Closed tpoterba closed 5 years ago
While you're at it, can you remove entriesRVD warning if col key is empty?
The strictify is needed to ensure that the resulting entriesRVD is ordered by [row key, col key]. If the row key is empty, the only way to do this would be to explode the rows then shuffle to sort by col key.

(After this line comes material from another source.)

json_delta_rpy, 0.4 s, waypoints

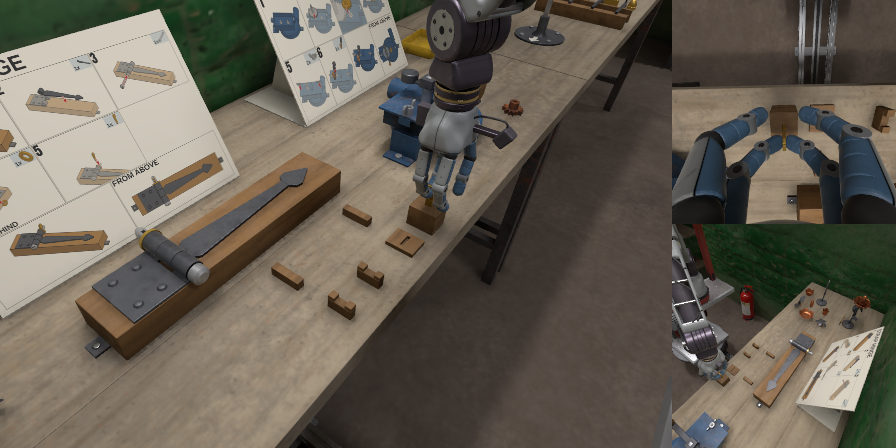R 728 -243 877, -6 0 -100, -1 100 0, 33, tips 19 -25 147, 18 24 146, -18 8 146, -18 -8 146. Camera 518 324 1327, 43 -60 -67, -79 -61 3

I'm not sure what behavior we want for this. The empty row key is just the extreme case of having too coarse a row key, so that the rows having a given row key are too large to fit one partition and sort the entries by [row key, col key]. Until we can dynamically estimate the data sizes, we have to make some assumption about when a key's worth of data fits on a partition, and otherwise we have to shuffle.
If the col key was also empty, we could do this without a shuffle, because there is no ordering requirement on the entriesRVD. I could recognize and optimize that case as a partial solution.
I see the problem, yeah
we can't really ever shuffle the entries, though. We may need a solution that groups by key and explodes.
That's what it does now. If there's no row key, then group-by-key means one partition. The only non-shuffling fix I see is to handle separately the case where both keys are empty.
ah, I see. yes, let's do that.
if the row key is non empty and the col key is empty, though, this will still happen. We should warn or possibly fail in that case
What will still happen?
strictify will put it into one partition
You mean if row key is empty and col key is non-empty? Yes, I agree we should warn then.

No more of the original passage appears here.